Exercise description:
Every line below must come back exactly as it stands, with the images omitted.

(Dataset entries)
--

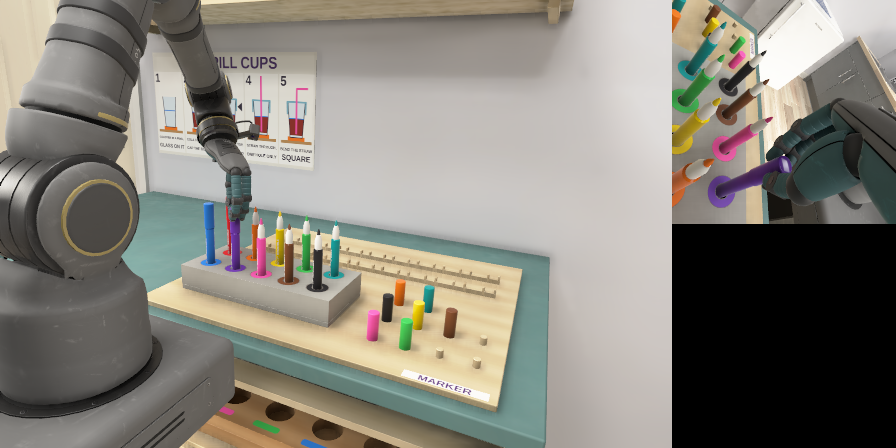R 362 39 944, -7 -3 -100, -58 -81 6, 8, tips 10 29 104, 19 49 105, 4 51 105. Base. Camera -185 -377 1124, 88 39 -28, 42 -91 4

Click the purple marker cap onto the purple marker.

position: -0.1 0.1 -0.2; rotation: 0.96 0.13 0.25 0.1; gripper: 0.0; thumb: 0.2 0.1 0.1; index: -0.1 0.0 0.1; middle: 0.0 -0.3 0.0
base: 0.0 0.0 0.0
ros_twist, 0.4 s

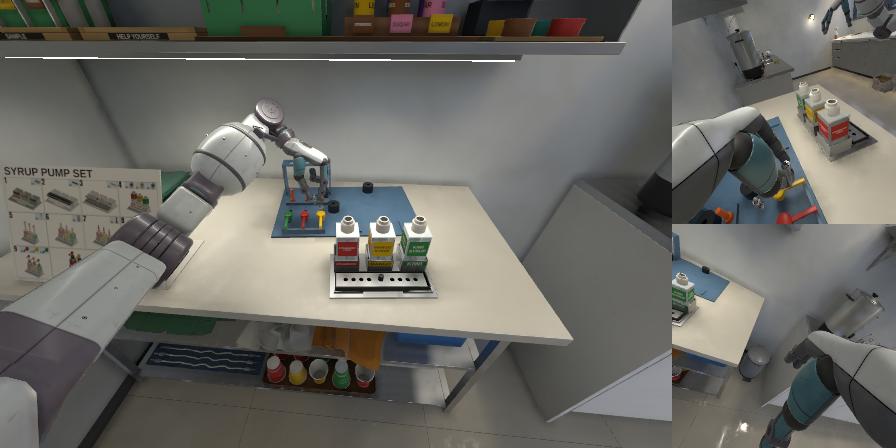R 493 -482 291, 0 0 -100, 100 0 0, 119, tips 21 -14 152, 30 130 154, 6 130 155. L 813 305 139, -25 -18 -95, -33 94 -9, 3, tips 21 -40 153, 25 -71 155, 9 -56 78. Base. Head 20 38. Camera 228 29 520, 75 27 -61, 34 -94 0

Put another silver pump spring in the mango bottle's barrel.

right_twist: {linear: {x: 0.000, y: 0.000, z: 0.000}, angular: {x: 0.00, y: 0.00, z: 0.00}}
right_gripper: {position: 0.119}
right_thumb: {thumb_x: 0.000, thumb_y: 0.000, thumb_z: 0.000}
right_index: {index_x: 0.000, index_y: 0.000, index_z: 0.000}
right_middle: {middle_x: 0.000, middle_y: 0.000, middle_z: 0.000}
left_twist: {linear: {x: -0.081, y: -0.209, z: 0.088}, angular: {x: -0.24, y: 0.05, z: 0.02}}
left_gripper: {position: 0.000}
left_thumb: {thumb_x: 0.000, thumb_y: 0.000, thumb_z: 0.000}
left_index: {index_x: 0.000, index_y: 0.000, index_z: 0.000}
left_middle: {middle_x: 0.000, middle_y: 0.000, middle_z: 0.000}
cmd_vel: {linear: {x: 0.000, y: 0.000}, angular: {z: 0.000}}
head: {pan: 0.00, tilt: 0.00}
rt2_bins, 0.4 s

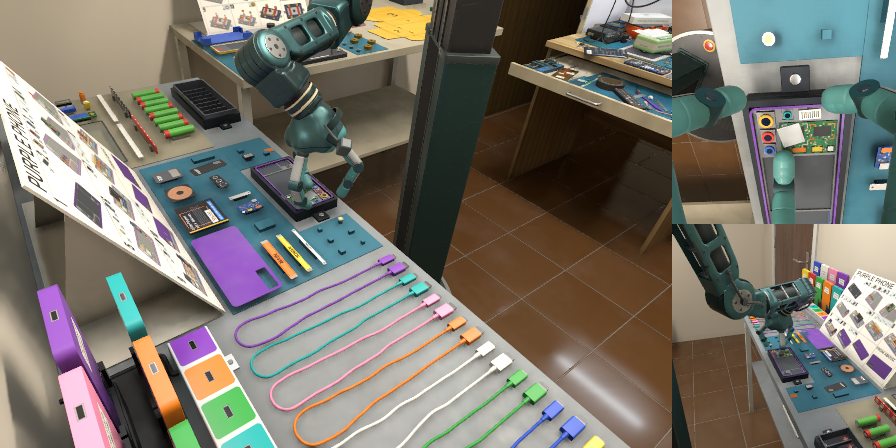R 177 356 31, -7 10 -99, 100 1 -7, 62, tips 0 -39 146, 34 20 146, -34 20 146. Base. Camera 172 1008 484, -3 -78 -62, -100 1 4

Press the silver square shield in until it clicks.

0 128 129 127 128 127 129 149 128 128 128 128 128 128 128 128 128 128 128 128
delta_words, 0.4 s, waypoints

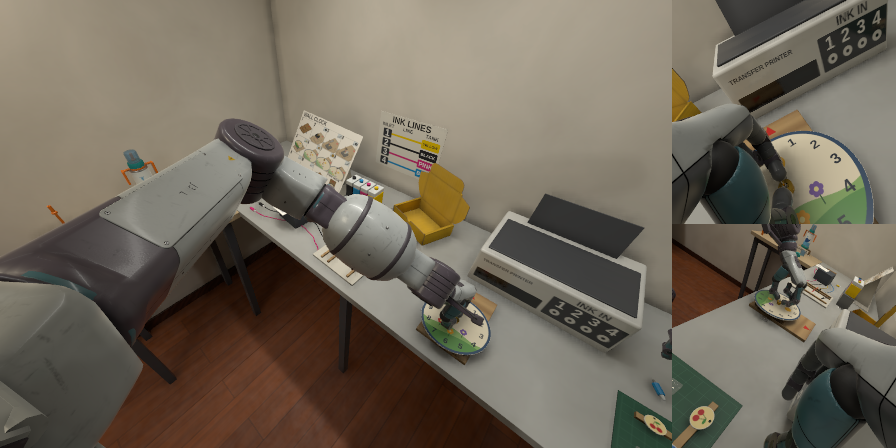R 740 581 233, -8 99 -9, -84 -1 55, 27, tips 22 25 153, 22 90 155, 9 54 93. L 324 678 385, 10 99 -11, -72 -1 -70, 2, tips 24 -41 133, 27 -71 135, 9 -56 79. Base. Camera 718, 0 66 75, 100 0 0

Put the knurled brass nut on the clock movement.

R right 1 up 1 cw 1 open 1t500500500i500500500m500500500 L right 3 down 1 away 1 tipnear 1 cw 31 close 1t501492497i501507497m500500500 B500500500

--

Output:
R 362 39 944, -7 -3 -100, -58 -81 6, 8, tips 10 29 104, 19 49 105, 4 51 105. Base. Camera -185 -377 1124, 88 39 -28, 42 -91 4

Click the purple marker cap onto the purple marker.

position: -0.1 0.1 -0.2; rotation: 0.96 0.13 0.25 0.1; gripper: 0.0; thumb: 0.2 0.1 0.1; index: -0.1 0.0 0.1; middle: 0.0 -0.3 0.0
base: 0.0 0.0 0.0
ros_twist, 0.4 s

R 493 -482 291, 0 0 -100, 100 0 0, 119, tips 21 -14 152, 30 130 154, 6 130 155. L 813 305 139, -25 -18 -95, -33 94 -9, 3, tips 21 -40 153, 25 -71 155, 9 -56 78. Base. Head 20 38. Camera 228 29 520, 75 27 -61, 34 -94 0

Put another silver pump spring in the mango bottle's barrel.

right_twist: {linear: {x: 0.000, y: 0.000, z: 0.000}, angular: {x: 0.00, y: 0.00, z: 0.00}}
right_gripper: {position: 0.119}
right_thumb: {thumb_x: 0.000, thumb_y: 0.000, thumb_z: 0.000}
right_index: {index_x: 0.000, index_y: 0.000, index_z: 0.000}
right_middle: {middle_x: 0.000, middle_y: 0.000, middle_z: 0.000}
left_twist: {linear: {x: -0.081, y: -0.209, z: 0.088}, angular: {x: -0.24, y: 0.05, z: 0.02}}
left_gripper: {position: 0.000}
left_thumb: {thumb_x: 0.000, thumb_y: 0.000, thumb_z: 0.000}
left_index: {index_x: 0.000, index_y: 0.000, index_z: 0.000}
left_middle: {middle_x: 0.000, middle_y: 0.000, middle_z: 0.000}
cmd_vel: {linear: {x: 0.000, y: 0.000}, angular: {z: 0.000}}
head: {pan: 0.00, tilt: 0.00}
rt2_bins, 0.4 s

R 177 356 31, -7 10 -99, 100 1 -7, 62, tips 0 -39 146, 34 20 146, -34 20 146. Base. Camera 172 1008 484, -3 -78 -62, -100 1 4

Press the silver square shield in until it clicks.

0 128 129 127 128 127 129 149 128 128 128 128 128 128 128 128 128 128 128 128
delta_words, 0.4 s, waypoints

R 740 581 233, -8 99 -9, -84 -1 55, 27, tips 22 25 153, 22 90 155, 9 54 93. L 324 678 385, 10 99 -11, -72 -1 -70, 2, tips 24 -41 133, 27 -71 135, 9 -56 79. Base. Camera 718, 0 66 75, 100 0 0

Put the knurled brass nut on the clock movement.

R right 1 up 1 cw 1 open 1t500500500i500500500m500500500 L right 3 down 1 away 1 tipnear 1 cw 31 close 1t501492497i501507497m500500500 B500500500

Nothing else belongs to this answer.